3.1 Basic characteristics of ES-SCLC patients

Initially, a total of 308 ES-SCLC patients were identified as shown in Figure 1. After applying the inclusion and exclusion criteria, 253 ES-SCLC patients were included for evaluation. Among these, 179 patients received chemotherapy alone while 74 patients received chemotherapy combined with ICIs. Table 1 summarizes the baseline characteristics of the 253 patients: 119 (47.04%) were aged ≥65 years, 77.47% were male, and 60.87% had a history of smoking. The majority of tumor size (69.87%) were larger than 5 cm, and most metastatic sites were extrathoracic (183 patients). The top three metastatic sites were bone (71 patients), liver (68 patients), and brain (34 patients). Prior to PSM, some baseline characteristics differed between the chemotherapy and chemotherapy combined with ICIs. For instance, the ECOG SMD was 0.1266, which was greater than 0.1, indicating an imbalance between the two groups. After PSM, the ECOG SMD decreased to 0.0878. Moreover, the SMDs of other covariates also showed a certain degree of decrease (Supplementary Table S1, Supplementary Figures S1, S2).

Figure 1

Figure 1. Diagram of the patient’s selection process.

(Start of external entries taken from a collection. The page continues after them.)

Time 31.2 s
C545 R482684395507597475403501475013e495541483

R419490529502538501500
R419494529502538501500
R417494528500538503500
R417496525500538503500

SCLC, Small cell lung cancer; ES, extensive-stage; ICIs, immune checkpoint inhibitors.

Table 1

Table 1. Baseline characteristics before and after propensity score matching according to first-line therapy (chemotherapy/chemotherapy+ICIs).

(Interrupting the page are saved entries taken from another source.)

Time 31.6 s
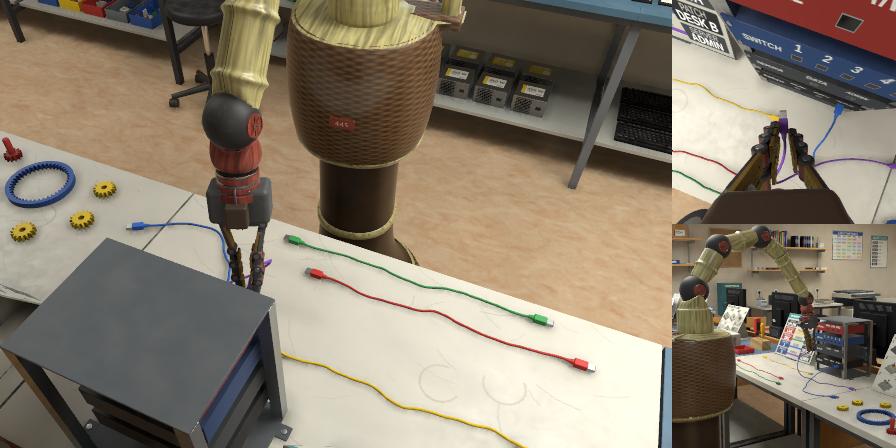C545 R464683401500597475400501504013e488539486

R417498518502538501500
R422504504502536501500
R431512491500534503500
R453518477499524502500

3.2 Survival outcome before and after PSM

Before PSM, we used K-M curves to analyze the survival outcomes comparing the chemotherapy group and the chemotherapy plus ICIs group, as illustrated in Figure 2A. The mOS in the chemotherapy plus ICIs group was 19.54 months (95% CI: 16.80-26.63), compared to 15.03 months (95% CI: 13.80-16.37) in the chemotherapy group, with a hazard ratio (HR) of 0.563 (95% CI: 0.412-0.768, P < 0.001). Similarly, the median mPFS in the chemotherapy plus ICIs group was 9.44 months (95% CI: 7.30-11.93), compared to 6.03 months (95% CI: 4.70-7.87) in the chemotherapy group, with an HR of 0.521 (95% CI: 0.388-0.698, P < 0.001) (Figure 2B).

Figure 2

Figure 2. Survival outcomes of chemotherapy/chemotherapy +ICIs. (A) Kaplan-Meier curves of OS stratified by chemotherapy/chemotherapy +ICIs; (B) Kaplan-Meier curves of PFS stratified by chemotherapy/chemotherapy +ICIs; (C) Forest plot of subgroup analysis of OS; (D) Forest plot of subgroup analysis of PFS; OS, overall survival; PFS, progression free survival; SCLC, Small cell lung cancer; ICIs, immune checkpoint inhibitors; HR, hazard ratio; CI, confidence interval; ECOG PS, Eastern Cooperative Oncology Group performance status.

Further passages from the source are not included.